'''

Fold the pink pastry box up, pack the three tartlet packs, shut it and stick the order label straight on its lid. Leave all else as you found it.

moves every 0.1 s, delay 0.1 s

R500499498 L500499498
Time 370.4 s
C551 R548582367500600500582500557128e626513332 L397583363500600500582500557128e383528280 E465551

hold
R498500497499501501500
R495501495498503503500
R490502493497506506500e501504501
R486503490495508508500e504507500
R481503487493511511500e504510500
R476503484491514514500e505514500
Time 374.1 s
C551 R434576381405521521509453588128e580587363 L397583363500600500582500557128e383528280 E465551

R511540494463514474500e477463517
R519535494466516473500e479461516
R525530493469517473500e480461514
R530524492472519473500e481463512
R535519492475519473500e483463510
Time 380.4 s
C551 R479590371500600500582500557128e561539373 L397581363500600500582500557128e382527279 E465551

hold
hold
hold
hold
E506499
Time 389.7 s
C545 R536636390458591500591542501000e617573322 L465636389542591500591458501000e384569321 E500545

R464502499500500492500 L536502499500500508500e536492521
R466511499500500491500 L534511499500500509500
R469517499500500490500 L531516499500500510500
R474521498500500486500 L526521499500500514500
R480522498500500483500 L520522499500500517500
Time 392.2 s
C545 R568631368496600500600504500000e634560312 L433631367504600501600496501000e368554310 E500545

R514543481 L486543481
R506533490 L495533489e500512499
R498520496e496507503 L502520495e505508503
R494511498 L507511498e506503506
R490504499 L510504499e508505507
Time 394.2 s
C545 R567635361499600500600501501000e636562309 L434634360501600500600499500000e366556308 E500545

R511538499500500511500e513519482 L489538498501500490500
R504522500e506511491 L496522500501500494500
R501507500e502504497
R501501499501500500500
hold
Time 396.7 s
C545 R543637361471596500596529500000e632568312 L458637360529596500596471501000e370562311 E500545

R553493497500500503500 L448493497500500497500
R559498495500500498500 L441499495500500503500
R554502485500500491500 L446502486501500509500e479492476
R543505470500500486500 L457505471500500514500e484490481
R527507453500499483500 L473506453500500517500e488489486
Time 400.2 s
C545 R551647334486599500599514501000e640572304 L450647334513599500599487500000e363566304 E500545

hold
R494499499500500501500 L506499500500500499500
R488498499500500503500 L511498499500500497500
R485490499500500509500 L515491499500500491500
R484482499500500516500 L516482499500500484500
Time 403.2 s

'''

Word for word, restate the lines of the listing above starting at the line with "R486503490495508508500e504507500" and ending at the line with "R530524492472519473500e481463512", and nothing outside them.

R486503490495508508500e504507500
R481503487493511511500e504510500
R476503484491514514500e505514500
Time 374.1 s
C551 R434576381405521521509453588128e580587363 L397583363500600500582500557128e383528280 E465551

R511540494463514474500e477463517
R519535494466516473500e479461516
R525530493469517473500e480461514
R530524492472519473500e481463512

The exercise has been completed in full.